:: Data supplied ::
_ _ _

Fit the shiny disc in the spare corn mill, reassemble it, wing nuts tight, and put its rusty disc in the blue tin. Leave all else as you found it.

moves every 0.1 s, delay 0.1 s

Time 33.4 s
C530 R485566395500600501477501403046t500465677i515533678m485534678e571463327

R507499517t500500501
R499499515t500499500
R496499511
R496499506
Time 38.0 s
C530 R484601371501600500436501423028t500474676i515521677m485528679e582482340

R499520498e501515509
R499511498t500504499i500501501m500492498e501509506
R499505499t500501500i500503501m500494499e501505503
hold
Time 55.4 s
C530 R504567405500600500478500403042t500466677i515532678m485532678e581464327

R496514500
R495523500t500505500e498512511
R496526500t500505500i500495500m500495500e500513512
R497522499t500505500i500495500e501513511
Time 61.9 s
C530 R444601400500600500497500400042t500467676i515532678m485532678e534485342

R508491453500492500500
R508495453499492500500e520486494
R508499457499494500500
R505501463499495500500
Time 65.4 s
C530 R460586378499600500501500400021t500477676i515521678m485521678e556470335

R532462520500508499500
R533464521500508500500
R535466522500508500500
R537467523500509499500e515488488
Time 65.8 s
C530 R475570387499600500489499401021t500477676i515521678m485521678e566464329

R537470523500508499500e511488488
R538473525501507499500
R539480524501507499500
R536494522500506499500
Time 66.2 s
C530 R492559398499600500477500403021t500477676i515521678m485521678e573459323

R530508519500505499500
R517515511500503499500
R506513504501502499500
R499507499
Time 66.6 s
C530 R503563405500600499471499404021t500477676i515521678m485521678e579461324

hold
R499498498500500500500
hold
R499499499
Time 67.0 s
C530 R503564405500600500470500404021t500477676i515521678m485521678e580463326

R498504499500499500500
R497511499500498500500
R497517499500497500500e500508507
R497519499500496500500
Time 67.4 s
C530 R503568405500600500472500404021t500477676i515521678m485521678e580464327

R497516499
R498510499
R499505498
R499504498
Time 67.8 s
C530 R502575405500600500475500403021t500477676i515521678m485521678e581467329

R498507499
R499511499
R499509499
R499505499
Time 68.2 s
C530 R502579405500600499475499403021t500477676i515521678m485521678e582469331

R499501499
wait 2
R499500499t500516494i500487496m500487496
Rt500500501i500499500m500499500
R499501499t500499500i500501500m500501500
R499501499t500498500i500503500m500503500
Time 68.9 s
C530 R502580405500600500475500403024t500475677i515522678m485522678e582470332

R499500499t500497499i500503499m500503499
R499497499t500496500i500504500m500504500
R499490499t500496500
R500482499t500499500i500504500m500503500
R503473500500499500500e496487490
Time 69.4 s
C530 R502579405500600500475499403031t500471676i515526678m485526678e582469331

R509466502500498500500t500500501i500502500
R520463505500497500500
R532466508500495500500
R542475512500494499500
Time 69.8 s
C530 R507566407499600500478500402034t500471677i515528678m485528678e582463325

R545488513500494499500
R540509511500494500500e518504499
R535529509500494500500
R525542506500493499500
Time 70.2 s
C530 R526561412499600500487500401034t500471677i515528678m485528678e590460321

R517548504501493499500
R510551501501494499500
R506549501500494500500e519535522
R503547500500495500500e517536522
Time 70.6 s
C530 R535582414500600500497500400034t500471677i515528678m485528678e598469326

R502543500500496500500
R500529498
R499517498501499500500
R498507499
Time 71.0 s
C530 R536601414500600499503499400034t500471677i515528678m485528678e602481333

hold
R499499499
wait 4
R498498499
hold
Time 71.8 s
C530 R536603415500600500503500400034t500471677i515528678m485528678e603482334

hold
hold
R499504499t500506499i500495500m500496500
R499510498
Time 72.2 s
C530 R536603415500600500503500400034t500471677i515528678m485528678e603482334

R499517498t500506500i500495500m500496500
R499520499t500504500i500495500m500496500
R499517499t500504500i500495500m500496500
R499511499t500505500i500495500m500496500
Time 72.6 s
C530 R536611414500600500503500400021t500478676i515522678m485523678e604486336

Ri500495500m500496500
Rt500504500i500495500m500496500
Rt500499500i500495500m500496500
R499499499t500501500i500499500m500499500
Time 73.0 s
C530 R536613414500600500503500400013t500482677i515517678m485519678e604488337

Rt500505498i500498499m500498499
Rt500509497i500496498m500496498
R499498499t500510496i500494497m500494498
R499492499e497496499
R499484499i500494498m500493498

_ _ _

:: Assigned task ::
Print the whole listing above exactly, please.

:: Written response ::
Fit the shiny disc in the spare corn mill, reassemble it, wing nuts tight, and put its rusty disc in the blue tin. Leave all else as you found it.

moves every 0.1 s, delay 0.1 s

Time 33.4 s
C530 R485566395500600501477501403046t500465677i515533678m485534678e571463327

R507499517t500500501
R499499515t500499500
R496499511
R496499506
Time 38.0 s
C530 R484601371501600500436501423028t500474676i515521677m485528679e582482340

R499520498e501515509
R499511498t500504499i500501501m500492498e501509506
R499505499t500501500i500503501m500494499e501505503
hold
Time 55.4 s
C530 R504567405500600500478500403042t500466677i515532678m485532678e581464327

R496514500
R495523500t500505500e498512511
R496526500t500505500i500495500m500495500e500513512
R497522499t500505500i500495500e501513511
Time 61.9 s
C530 R444601400500600500497500400042t500467676i515532678m485532678e534485342

R508491453500492500500
R508495453499492500500e520486494
R508499457499494500500
R505501463499495500500
Time 65.4 s
C530 R460586378499600500501500400021t500477676i515521678m485521678e556470335

R532462520500508499500
R533464521500508500500
R535466522500508500500
R537467523500509499500e515488488
Time 65.8 s
C530 R475570387499600500489499401021t500477676i515521678m485521678e566464329

R537470523500508499500e511488488
R538473525501507499500
R539480524501507499500
R536494522500506499500
Time 66.2 s
C530 R492559398499600500477500403021t500477676i515521678m485521678e573459323

R530508519500505499500
R517515511500503499500
R506513504501502499500
R499507499
Time 66.6 s
C530 R503563405500600499471499404021t500477676i515521678m485521678e579461324

hold
R499498498500500500500
hold
R499499499
Time 67.0 s
C530 R503564405500600500470500404021t500477676i515521678m485521678e580463326

R498504499500499500500
R497511499500498500500
R497517499500497500500e500508507
R497519499500496500500
Time 67.4 s
C530 R503568405500600500472500404021t500477676i515521678m485521678e580464327

R497516499
R498510499
R499505498
R499504498
Time 67.8 s
C530 R502575405500600500475500403021t500477676i515521678m485521678e581467329

R498507499
R499511499
R499509499
R499505499
Time 68.2 s
C530 R502579405500600499475499403021t500477676i515521678m485521678e582469331

R499501499
wait 2
R499500499t500516494i500487496m500487496
Rt500500501i500499500m500499500
R499501499t500499500i500501500m500501500
R499501499t500498500i500503500m500503500
Time 68.9 s
C530 R502580405500600500475500403024t500475677i515522678m485522678e582470332

R499500499t500497499i500503499m500503499
R499497499t500496500i500504500m500504500
R499490499t500496500
R500482499t500499500i500504500m500503500
R503473500500499500500e496487490
Time 69.4 s
C530 R502579405500600500475499403031t500471676i515526678m485526678e582469331

R509466502500498500500t500500501i500502500
R520463505500497500500
R532466508500495500500
R542475512500494499500
Time 69.8 s
C530 R507566407499600500478500402034t500471677i515528678m485528678e582463325

R545488513500494499500
R540509511500494500500e518504499
R535529509500494500500
R525542506500493499500
Time 70.2 s
C530 R526561412499600500487500401034t500471677i515528678m485528678e590460321

R517548504501493499500
R510551501501494499500
R506549501500494500500e519535522
R503547500500495500500e517536522
Time 70.6 s
C530 R535582414500600500497500400034t500471677i515528678m485528678e598469326

R502543500500496500500
R500529498
R499517498501499500500
R498507499
Time 71.0 s
C530 R536601414500600499503499400034t500471677i515528678m485528678e602481333

hold
R499499499
wait 4
R498498499
hold
Time 71.8 s
C530 R536603415500600500503500400034t500471677i515528678m485528678e603482334

hold
hold
R499504499t500506499i500495500m500496500
R499510498
Time 72.2 s
C530 R536603415500600500503500400034t500471677i515528678m485528678e603482334

R499517498t500506500i500495500m500496500
R499520499t500504500i500495500m500496500
R499517499t500504500i500495500m500496500
R499511499t500505500i500495500m500496500
Time 72.6 s
C530 R536611414500600500503500400021t500478676i515522678m485523678e604486336

Ri500495500m500496500
Rt500504500i500495500m500496500
Rt500499500i500495500m500496500
R499499499t500501500i500499500m500499500
Time 73.0 s
C530 R536613414500600500503500400013t500482677i515517678m485519678e604488337

Rt500505498i500498499m500498499
Rt500509497i500496498m500496498
R499498499t500510496i500494497m500494498
R499492499e497496499
R499484499i500494498m500493498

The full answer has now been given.